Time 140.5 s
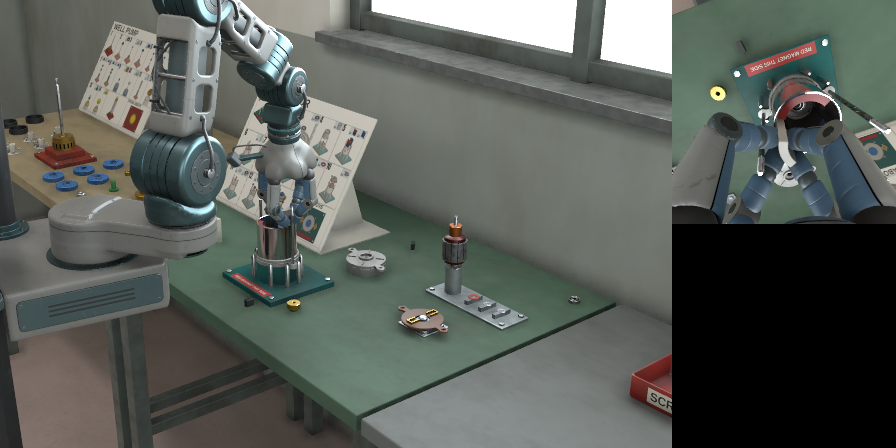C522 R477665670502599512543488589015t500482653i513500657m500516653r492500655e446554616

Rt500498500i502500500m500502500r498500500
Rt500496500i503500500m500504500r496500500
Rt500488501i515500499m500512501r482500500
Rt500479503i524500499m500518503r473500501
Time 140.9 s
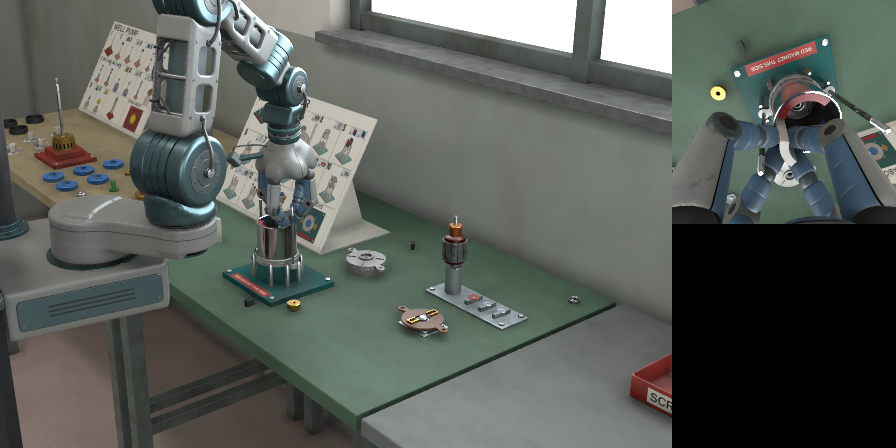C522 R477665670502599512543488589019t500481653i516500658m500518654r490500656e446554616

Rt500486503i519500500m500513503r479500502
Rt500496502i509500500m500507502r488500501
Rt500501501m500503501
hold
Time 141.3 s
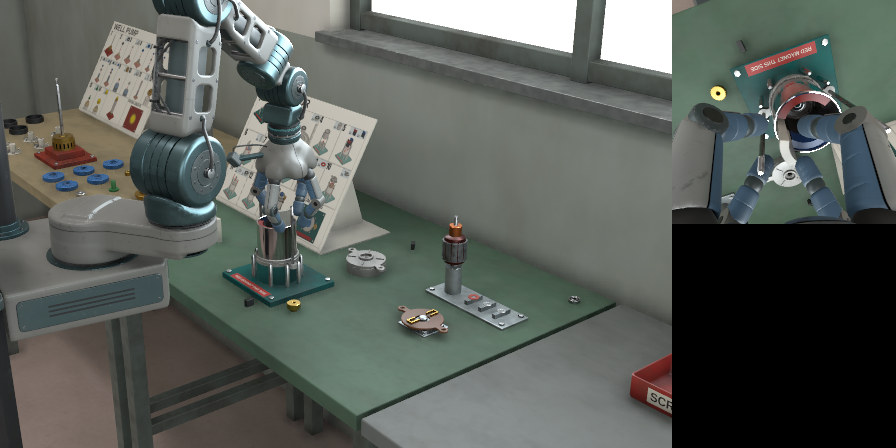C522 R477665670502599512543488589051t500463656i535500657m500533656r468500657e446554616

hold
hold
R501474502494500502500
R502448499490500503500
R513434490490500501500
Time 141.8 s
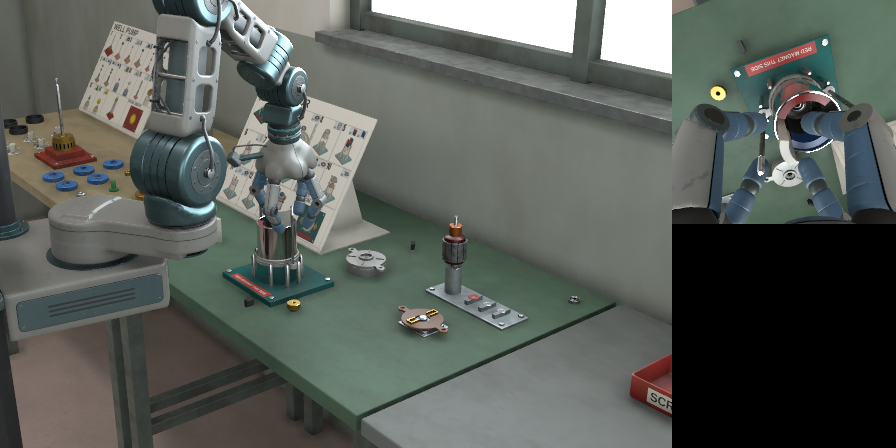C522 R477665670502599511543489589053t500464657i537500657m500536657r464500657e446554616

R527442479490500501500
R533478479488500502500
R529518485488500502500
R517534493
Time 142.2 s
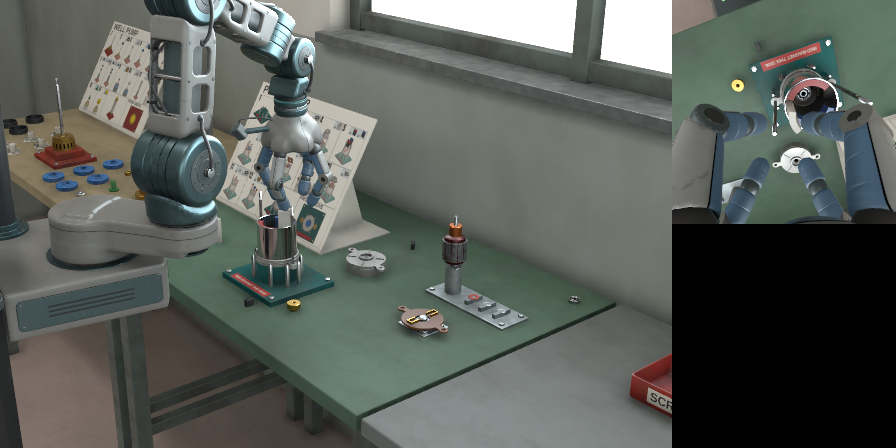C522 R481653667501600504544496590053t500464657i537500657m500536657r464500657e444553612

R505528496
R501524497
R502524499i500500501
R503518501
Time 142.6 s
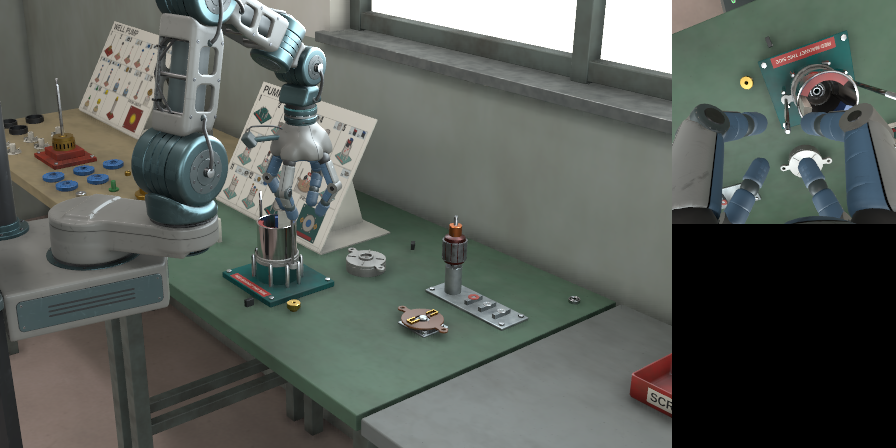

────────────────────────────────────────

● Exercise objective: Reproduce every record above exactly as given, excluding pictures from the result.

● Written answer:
Time 140.5 s
C522 R477665670502599512543488589015t500482653i513500657m500516653r492500655e446554616

Rt500498500i502500500m500502500r498500500
Rt500496500i503500500m500504500r496500500
Rt500488501i515500499m500512501r482500500
Rt500479503i524500499m500518503r473500501
Time 140.9 s
C522 R477665670502599512543488589019t500481653i516500658m500518654r490500656e446554616

Rt500486503i519500500m500513503r479500502
Rt500496502i509500500m500507502r488500501
Rt500501501m500503501
hold
Time 141.3 s
C522 R477665670502599512543488589051t500463656i535500657m500533656r468500657e446554616

hold
hold
R501474502494500502500
R502448499490500503500
R513434490490500501500
Time 141.8 s
C522 R477665670502599511543489589053t500464657i537500657m500536657r464500657e446554616

R527442479490500501500
R533478479488500502500
R529518485488500502500
R517534493
Time 142.2 s
C522 R481653667501600504544496590053t500464657i537500657m500536657r464500657e444553612

R505528496
R501524497
R502524499i500500501
R503518501
Time 142.6 s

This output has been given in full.